I've been sort of down on Chicago street festivals, whether it's Koreanfest or Finnfest you somehow wind up seeing the same pork skewer vendors and insurance company booths at them, but I had a great time earlier this summer at Pierogifest
and so that inspired me to finally take David Hammond's advice
and go to Taste of Melrose Park.Meet famous Italian celebrities at Taste of Melrose Park.
We hooked up with Hammond and his wife Carolyn Berg, surprised that no other LTHers had taken him up on his posted offer, and he led us to several of the best choices— there were some hearty, enormous arancini (rice balls), and I really liked Melrose Park Peppers, apparently an old local specialty but hard to find now, basically Italian sausage and sauteed green pepper in a bun with marinara sauce.
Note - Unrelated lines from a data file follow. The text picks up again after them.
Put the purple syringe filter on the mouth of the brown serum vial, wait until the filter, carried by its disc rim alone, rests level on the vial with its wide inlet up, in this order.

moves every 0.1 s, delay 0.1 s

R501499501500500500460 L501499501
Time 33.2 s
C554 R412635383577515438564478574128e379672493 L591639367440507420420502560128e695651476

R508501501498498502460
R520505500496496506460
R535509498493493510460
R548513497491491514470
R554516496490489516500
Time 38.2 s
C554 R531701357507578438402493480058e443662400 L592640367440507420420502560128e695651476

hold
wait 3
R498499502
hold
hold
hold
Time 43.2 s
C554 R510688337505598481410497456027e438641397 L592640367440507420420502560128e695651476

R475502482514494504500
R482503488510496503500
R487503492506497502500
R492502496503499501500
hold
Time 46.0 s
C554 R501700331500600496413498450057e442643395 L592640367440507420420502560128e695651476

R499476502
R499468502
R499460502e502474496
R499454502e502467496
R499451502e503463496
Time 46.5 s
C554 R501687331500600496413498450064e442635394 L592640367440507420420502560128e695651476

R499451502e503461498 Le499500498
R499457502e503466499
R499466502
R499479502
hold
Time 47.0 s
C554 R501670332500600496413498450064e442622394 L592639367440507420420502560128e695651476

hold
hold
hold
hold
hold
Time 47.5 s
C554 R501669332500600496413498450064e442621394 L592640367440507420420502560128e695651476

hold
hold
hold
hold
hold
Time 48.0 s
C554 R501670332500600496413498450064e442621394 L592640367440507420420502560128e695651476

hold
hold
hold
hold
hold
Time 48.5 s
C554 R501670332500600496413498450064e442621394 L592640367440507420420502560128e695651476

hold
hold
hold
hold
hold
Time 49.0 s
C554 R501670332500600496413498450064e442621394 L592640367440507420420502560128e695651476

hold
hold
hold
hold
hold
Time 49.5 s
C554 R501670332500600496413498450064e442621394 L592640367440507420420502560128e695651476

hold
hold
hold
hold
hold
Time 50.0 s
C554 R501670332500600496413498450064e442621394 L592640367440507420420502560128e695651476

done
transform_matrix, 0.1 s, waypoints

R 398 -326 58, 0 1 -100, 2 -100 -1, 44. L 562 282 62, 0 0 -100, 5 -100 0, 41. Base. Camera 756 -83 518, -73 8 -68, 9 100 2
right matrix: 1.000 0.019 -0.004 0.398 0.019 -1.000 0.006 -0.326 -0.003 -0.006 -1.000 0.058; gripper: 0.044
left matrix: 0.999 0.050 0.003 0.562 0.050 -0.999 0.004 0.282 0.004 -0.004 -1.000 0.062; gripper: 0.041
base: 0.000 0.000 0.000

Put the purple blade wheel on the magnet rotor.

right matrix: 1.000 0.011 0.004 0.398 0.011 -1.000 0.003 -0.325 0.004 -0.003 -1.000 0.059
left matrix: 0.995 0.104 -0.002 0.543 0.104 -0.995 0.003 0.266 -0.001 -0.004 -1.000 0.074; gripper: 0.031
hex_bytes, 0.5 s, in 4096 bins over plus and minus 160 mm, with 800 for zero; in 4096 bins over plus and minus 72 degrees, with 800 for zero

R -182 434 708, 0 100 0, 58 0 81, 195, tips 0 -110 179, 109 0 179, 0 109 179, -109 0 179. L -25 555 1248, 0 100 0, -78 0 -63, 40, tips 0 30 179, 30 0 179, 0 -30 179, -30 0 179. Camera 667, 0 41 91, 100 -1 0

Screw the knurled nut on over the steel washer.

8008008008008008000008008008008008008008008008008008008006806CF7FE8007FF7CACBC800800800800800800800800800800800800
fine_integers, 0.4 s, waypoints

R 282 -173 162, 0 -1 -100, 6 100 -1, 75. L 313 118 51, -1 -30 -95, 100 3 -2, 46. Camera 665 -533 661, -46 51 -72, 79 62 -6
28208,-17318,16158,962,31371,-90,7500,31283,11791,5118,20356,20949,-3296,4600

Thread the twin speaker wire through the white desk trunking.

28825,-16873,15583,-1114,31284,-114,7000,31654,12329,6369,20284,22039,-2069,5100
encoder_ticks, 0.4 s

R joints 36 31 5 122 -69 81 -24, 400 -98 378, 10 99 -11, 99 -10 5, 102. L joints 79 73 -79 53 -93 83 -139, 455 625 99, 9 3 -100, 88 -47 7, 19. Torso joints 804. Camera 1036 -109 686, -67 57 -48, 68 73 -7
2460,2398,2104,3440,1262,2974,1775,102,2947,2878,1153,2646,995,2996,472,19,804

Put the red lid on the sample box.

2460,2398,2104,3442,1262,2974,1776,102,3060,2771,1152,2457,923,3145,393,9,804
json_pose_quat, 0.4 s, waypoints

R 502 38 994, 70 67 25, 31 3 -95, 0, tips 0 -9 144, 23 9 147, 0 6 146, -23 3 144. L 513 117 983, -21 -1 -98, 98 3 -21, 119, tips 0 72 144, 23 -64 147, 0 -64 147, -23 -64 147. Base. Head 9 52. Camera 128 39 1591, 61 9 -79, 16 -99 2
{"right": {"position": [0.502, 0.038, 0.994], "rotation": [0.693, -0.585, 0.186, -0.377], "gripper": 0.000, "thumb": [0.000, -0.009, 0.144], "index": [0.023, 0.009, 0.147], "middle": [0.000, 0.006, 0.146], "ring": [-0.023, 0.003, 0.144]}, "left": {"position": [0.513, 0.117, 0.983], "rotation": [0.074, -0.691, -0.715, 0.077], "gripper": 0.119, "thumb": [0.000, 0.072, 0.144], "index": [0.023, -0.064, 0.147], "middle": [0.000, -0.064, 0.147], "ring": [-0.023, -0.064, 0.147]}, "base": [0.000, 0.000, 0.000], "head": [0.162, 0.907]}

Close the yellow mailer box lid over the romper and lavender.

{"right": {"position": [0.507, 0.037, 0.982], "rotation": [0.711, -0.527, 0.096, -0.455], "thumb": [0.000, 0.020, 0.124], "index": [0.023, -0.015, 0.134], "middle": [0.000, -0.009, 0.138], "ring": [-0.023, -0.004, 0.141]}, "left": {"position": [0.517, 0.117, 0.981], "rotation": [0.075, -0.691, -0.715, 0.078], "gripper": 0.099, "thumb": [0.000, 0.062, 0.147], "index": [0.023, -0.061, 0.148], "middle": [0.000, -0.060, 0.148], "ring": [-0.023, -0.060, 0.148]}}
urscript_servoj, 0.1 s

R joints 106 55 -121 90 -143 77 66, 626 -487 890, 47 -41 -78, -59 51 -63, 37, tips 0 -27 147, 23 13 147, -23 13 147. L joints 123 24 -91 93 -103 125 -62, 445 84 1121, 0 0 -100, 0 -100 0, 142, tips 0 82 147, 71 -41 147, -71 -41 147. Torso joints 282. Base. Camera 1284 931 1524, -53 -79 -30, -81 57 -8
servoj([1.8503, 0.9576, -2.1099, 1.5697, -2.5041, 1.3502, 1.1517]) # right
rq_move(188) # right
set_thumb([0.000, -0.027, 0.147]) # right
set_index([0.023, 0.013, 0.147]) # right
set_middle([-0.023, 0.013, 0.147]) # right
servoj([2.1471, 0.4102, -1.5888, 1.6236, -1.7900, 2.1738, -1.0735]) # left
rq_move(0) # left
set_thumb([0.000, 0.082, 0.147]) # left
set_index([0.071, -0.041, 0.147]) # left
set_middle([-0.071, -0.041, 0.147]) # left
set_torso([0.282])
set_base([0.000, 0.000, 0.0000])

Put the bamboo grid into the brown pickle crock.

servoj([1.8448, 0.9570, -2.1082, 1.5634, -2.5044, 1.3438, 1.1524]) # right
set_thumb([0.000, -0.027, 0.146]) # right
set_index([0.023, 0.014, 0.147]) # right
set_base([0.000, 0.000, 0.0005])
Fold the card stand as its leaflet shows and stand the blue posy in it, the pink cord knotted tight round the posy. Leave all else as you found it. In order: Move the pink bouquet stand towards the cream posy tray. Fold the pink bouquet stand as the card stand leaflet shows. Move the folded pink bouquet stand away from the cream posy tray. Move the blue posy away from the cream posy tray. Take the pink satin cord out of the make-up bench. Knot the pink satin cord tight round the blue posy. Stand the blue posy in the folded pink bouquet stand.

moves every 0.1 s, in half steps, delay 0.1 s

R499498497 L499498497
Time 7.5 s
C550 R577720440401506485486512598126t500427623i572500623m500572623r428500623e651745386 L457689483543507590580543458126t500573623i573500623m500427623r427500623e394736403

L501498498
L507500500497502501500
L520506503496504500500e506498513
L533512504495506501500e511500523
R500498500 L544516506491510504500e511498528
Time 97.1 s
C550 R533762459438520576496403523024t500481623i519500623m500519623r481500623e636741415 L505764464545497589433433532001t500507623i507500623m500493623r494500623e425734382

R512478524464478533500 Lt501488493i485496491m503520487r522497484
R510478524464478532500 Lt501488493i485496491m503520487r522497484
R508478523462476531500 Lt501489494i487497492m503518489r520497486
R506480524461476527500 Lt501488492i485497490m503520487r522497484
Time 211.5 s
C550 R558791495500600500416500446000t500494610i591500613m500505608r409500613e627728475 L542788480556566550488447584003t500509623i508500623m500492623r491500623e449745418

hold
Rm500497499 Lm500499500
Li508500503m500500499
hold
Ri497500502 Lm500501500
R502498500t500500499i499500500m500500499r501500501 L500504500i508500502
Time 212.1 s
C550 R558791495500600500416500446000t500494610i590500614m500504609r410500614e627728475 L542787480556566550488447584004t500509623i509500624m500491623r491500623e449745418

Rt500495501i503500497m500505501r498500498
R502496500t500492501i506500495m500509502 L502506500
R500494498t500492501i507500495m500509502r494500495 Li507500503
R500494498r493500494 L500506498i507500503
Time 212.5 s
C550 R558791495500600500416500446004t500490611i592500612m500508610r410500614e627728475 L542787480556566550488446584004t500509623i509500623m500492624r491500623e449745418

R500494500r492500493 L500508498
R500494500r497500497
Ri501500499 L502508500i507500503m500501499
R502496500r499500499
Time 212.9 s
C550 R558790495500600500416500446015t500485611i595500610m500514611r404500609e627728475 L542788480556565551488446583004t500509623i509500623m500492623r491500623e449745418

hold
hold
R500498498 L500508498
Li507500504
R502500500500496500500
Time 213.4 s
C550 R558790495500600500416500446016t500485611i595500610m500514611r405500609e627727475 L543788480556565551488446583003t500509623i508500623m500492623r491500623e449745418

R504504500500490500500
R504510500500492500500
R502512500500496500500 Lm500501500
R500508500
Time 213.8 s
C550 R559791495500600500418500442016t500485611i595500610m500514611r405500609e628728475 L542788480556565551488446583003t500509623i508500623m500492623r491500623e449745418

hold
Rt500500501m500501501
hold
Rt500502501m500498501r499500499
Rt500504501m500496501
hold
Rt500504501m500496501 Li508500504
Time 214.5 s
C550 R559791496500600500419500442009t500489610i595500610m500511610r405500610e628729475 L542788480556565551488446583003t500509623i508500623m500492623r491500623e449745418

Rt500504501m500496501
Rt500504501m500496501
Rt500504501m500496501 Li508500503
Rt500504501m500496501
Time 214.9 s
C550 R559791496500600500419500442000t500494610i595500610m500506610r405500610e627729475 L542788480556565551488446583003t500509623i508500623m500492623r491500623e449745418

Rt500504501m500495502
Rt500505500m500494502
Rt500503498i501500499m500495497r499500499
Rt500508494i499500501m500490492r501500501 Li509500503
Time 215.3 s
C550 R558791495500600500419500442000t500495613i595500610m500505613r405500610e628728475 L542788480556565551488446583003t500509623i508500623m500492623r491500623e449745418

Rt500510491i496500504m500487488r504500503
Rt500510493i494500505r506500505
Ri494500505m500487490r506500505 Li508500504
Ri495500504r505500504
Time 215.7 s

Others, even if I wasn't 100% wild about them, where else are you going to go to a street fest and find artichoke casserole in a styrofoam cup? Try to get that on the north shore. I certainly liked it better than the bread bowl with pasti e fagioli, which threatened to take up way too much valuable stomach space for its fairly ordinary Italian restaurant flavor.
Hammond had more of an adventurous palate than myself, he tried both the clams:
and a stand offering, curiously, soul food-style neckbones, which were pretty rank, he couldn't get anybody else to try a bite.
We tried other stuff— one kid nursed a pizza slice for about a half hour until a fried Twinkie came his way— but the two things we were really out to try were the famous sfingi, eggy donuts made by an order of nuns, which had at least an hour's worth of line waiting for the sisters to get each batch out of the fryer:
And the famous fried bologna sandwiches, showcased in Hammond's article linked above. He and I stopped by their stand as the others waited for sfingi and he was embraced as a celebrity for having driven traffic to their booth from as far as Glenview. They also said they wanted to meet his wife (read the article, you'll see why) and so we relayed that news as we took bologna sandwiches back to our line-bound compatriots. I was really surprised how good the bologna sandwich was— the combination of fried, slightly blackened and crispy bologna, mustard and sweet caramelized onion, and white bread was great, like a minimalist Chicago hot dog flattened out.
Once we had our sfingi— likewise wonderful, the egginess making them like something between a donut and French toast—
—we made our way back to the bologna booth and Carolyn was embraced as a long lost sister. In gratitude to Hammond for the article, they invited all of us into the back of their booth for a slice of homemade cheesecake.
As much fun as the fest itself is, as true as it is to the warmly outgoing Italian-American spirit, it quickly became clear that the real fun, the real neighborliness, the real spirit of the fest is in what goes on in the back alleys of the booth rows, where the different stands— mostly amateurs— trade food and recipes and goodnatured jokes back and forth. And that cheesecake! It might not have been the best one I ever had in my life, maybe only in the last 20 years, light and creamy and made with love. I couldn't have been prouder of my younger son when she asked him how he liked it and his eyes rolled back in his head and he just said, "Soooo gooooood." Right answer, Liam, if you want to be invited back next year. Seriously, I don't know how you swing an invitation into the vendors' social lives, but Hammond did so on our behalf, and it was one of the highlights of my summer.